Endowed Professor of Applied Polymer Physics holds inaugural lecture

"We are material makers," says chemist Franziska Lissel about her working group. She has been a new junior professor for Applied Polymer Physics at Hamburg University of Technology for a year now, funded by the Ingeborg Gross Foundation. Four doctoral students are already working with her in the field of basic research into electronically functional materials. This means, for example: Developing new polymers that are electronically conductive but also soft and stretchable so that they can be worn on the skin.

"We are researching how we can design materials that are biocompatible. People move and the materials we create have to be able to move with them," explains Lissel. If materials are harder than the human tissue they are supposed to interact with, they cause pain or are rejected by the body. "Our aim is to develop materials that are not only intrinsically conductive from the outset, but also stretchable without losing their functionality. You can think of it like a hair elastic," says Lissel. These materials can then be used, for example, as patches on the skin to measure blood sugar levels or in implants to restore vision. Soft and sustainable electronics is just one of four main areas of research in Lissel's team: they are also working on new materials for information and energy storage, the modulation of electronic interfaces and unimolecular electronics - i.e. the realization of electronic functionality on individual molecules. Another focus of the team is to be able to develop these materials sustainably.
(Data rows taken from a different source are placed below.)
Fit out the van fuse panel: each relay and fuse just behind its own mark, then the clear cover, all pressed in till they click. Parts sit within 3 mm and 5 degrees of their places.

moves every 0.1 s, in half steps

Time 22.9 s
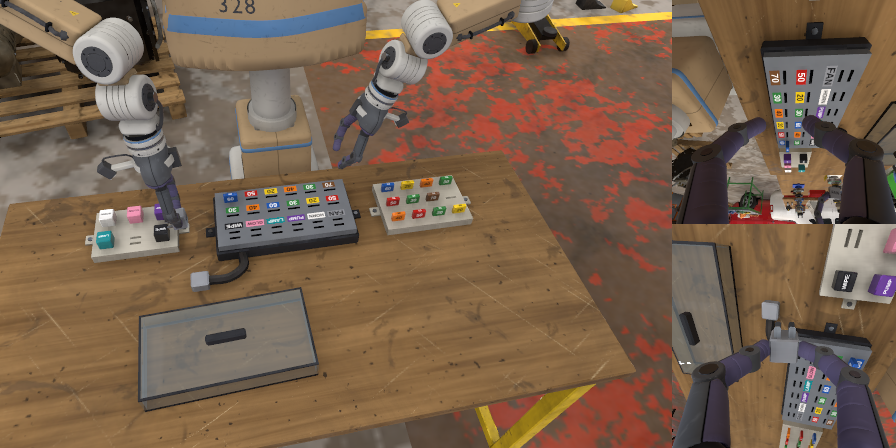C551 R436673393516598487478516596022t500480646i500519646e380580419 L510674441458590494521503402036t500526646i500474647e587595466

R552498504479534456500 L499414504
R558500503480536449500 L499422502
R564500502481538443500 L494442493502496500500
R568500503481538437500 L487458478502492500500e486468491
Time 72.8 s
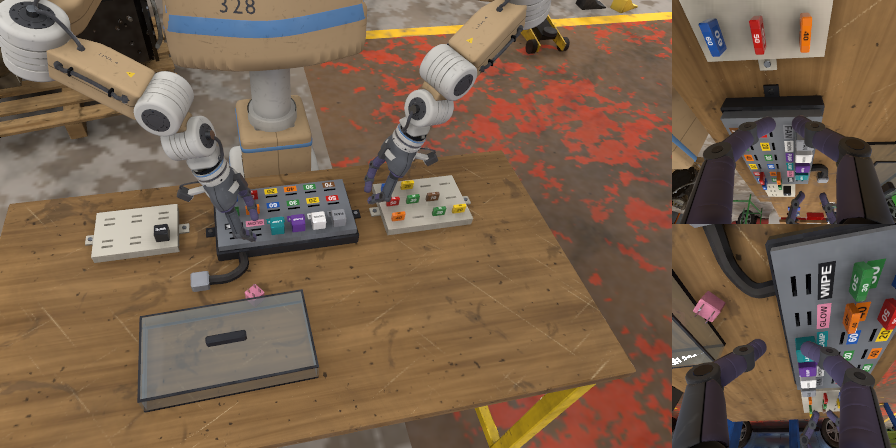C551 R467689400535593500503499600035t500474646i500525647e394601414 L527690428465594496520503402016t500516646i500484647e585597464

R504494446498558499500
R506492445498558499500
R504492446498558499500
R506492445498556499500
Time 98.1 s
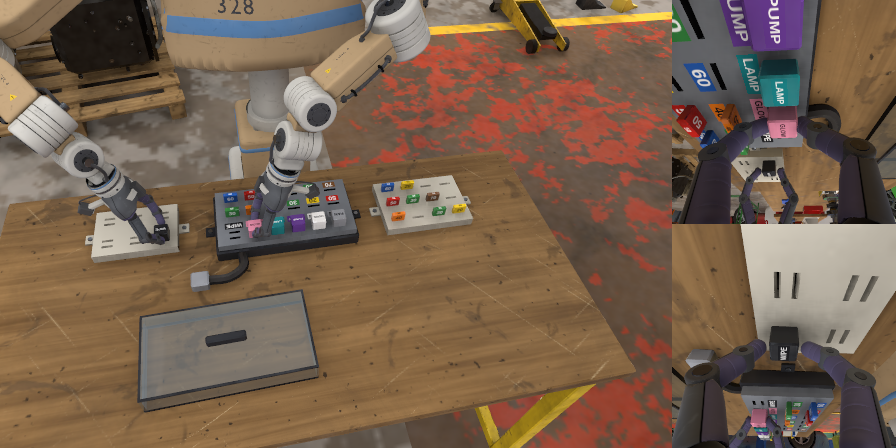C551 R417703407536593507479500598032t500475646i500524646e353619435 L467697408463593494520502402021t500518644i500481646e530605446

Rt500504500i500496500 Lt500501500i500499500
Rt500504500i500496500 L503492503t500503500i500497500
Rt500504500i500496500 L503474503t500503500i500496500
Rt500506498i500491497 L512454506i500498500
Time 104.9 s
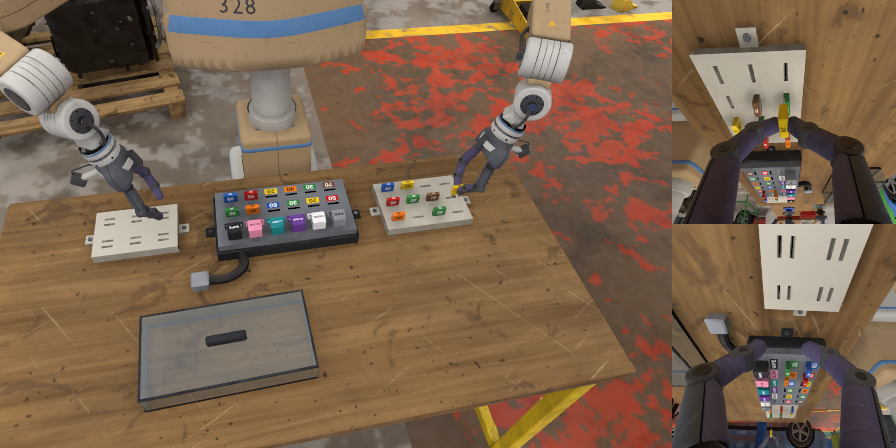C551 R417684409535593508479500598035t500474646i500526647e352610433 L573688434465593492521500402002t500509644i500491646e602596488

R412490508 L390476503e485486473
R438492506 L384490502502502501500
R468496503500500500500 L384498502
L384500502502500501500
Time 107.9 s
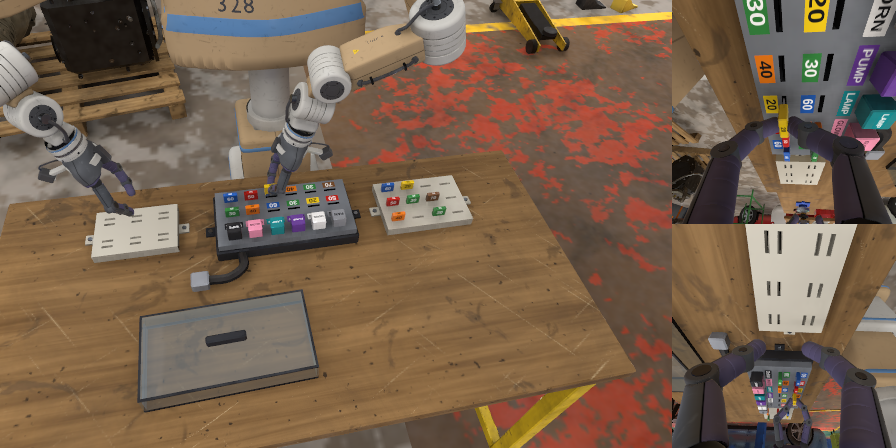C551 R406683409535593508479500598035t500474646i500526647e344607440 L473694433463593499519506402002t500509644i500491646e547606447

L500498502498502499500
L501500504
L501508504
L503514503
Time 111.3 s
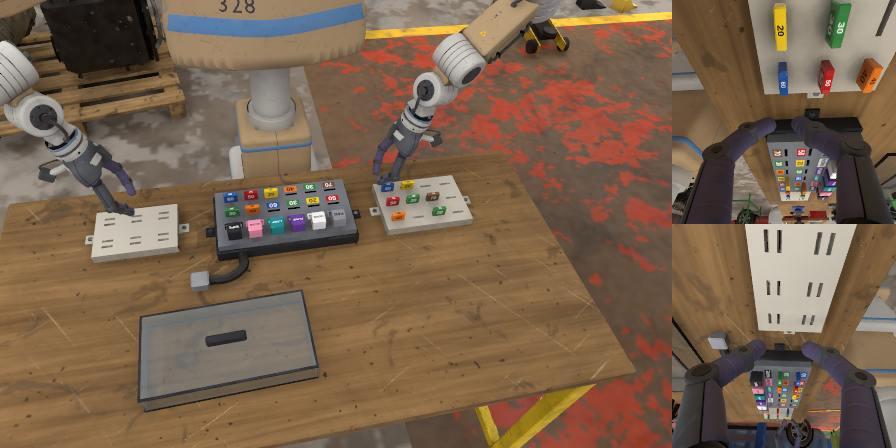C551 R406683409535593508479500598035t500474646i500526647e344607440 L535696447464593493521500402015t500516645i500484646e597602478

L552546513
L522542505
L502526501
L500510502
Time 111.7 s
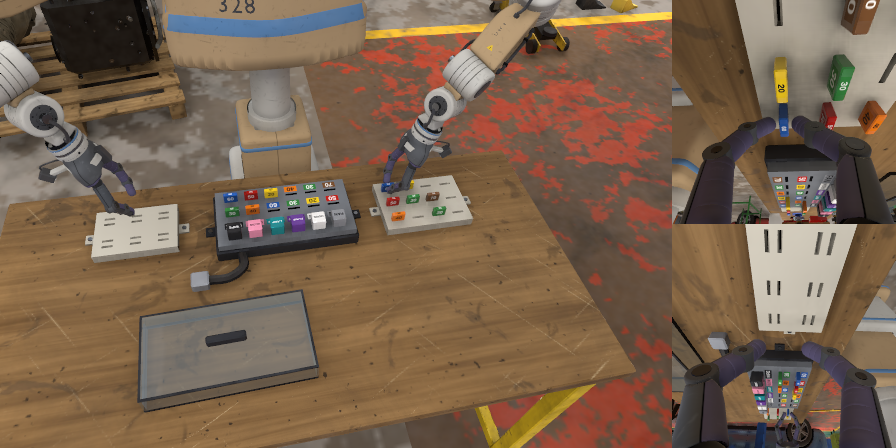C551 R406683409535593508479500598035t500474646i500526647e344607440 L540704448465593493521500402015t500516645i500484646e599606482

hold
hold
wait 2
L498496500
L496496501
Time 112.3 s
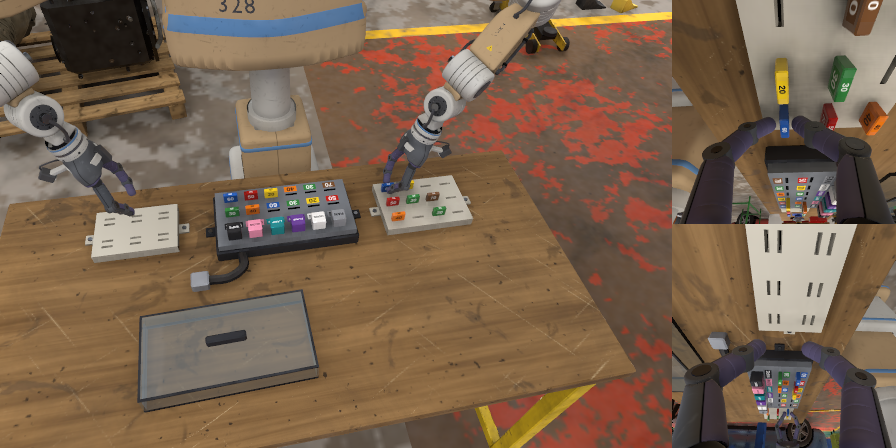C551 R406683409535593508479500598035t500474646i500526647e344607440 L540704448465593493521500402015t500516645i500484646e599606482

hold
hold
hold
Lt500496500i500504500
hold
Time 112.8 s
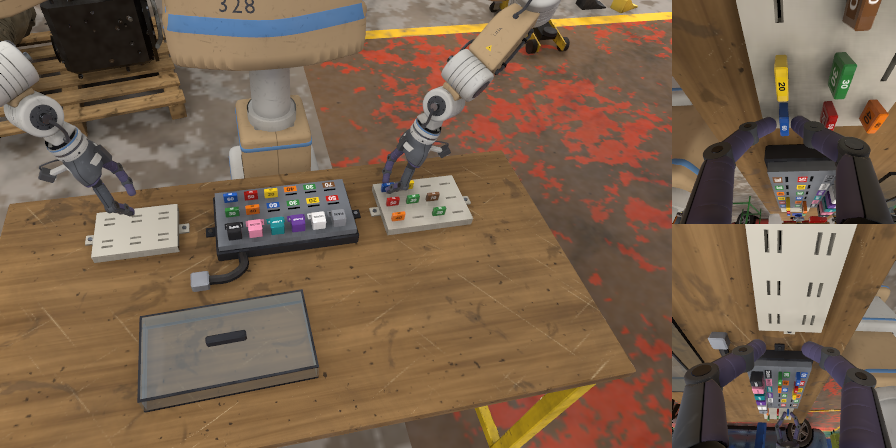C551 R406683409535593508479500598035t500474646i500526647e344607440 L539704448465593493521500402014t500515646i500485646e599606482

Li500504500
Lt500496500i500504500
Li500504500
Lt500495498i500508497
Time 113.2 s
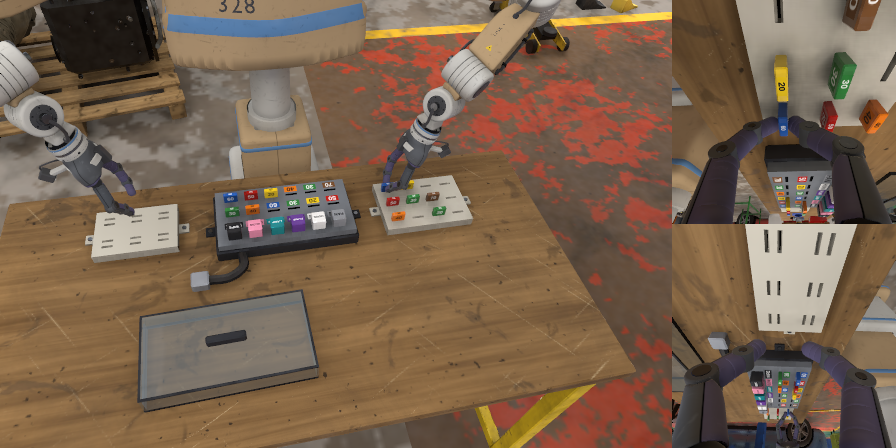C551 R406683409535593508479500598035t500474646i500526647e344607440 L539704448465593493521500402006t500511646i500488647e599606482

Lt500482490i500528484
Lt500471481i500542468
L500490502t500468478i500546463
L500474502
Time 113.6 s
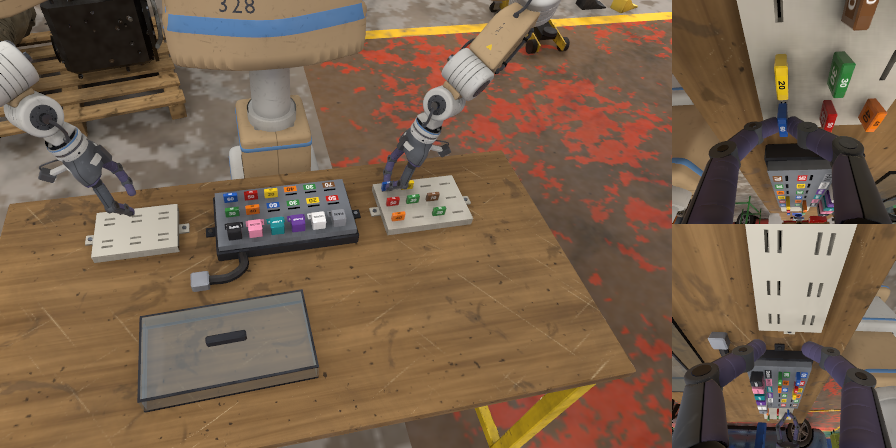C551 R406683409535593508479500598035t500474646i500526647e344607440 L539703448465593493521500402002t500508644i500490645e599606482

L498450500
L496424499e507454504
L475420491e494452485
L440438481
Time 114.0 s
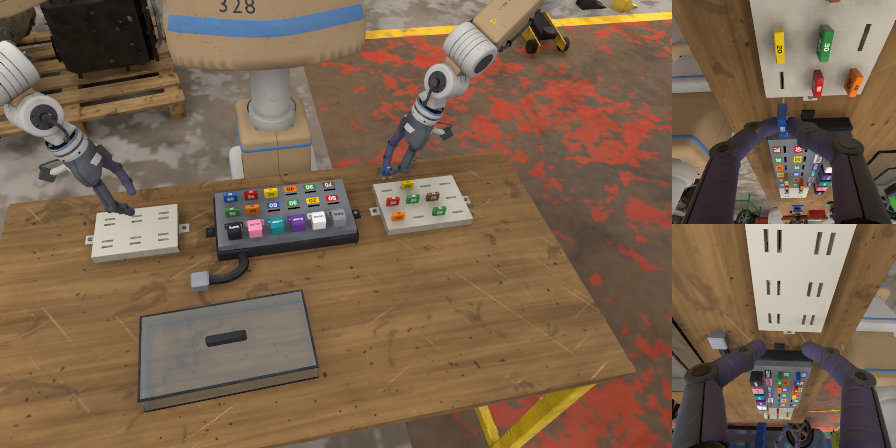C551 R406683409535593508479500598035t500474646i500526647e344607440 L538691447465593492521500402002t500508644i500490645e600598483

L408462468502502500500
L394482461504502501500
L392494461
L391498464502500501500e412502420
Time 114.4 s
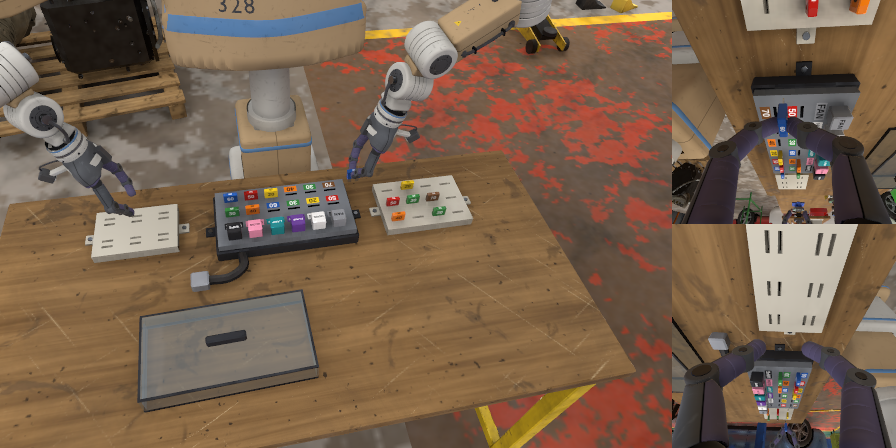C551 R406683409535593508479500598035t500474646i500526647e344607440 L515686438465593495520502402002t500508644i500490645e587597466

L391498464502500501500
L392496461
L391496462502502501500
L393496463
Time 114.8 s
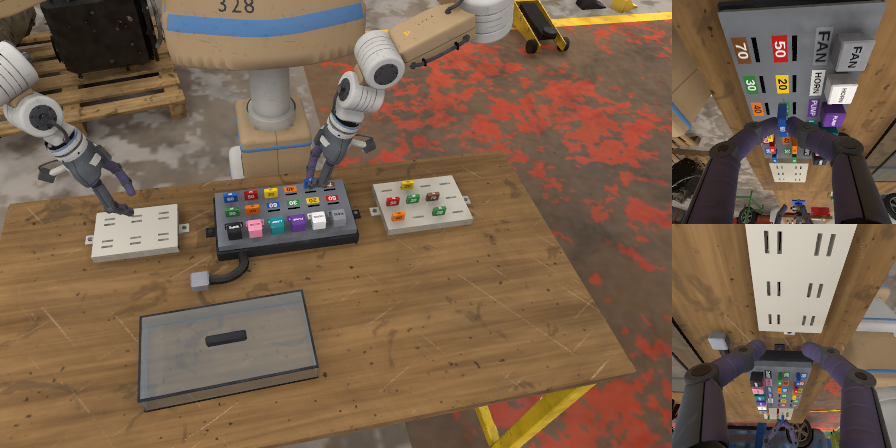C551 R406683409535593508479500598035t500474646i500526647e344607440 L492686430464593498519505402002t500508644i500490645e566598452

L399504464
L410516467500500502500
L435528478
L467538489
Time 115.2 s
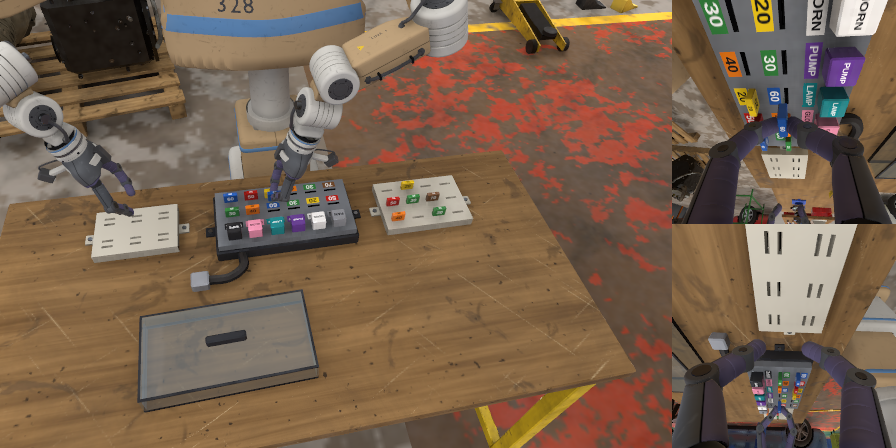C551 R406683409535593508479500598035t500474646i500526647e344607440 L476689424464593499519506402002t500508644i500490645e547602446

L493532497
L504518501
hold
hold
Commitment to equality in the TU Hamburg excellence project

In addition to her scientific work, Lissel is committed to equality and the promotion of underrepresented groups. This is also the case within the research initiative "BlueMat: Water-Driven Materials", with which TU Hamburg is currently applying to the German Research Foundation for a first Cluster of Excellence. Lissel makes it clear: "Diversity is not just about promoting women, but this is of course very important, especially in the STEM field." As Diversity Director, she will develop a concept for "BlueMat" to specifically promote female researchers, but also single fathers, people with disabilities or people from socio-economically disadvantaged families. "It is important that all these factors are not dramatized, but normalized," says Lissel.

About the professorship

Professor Lissel has headed the Institute of Applied Polymer Physics (IAPP) at TU Hamburg since May 2023. In the past, Lissel has worked at Friedrich Schiller University Jena and the TU Dresden, conducted research at Standford University and the University of Zurich, among others. Lissel is committed to technology transfer and regularly works with industry partners such as IBM Research, Procter & Gamble, Samsung and Schill+Seilacher.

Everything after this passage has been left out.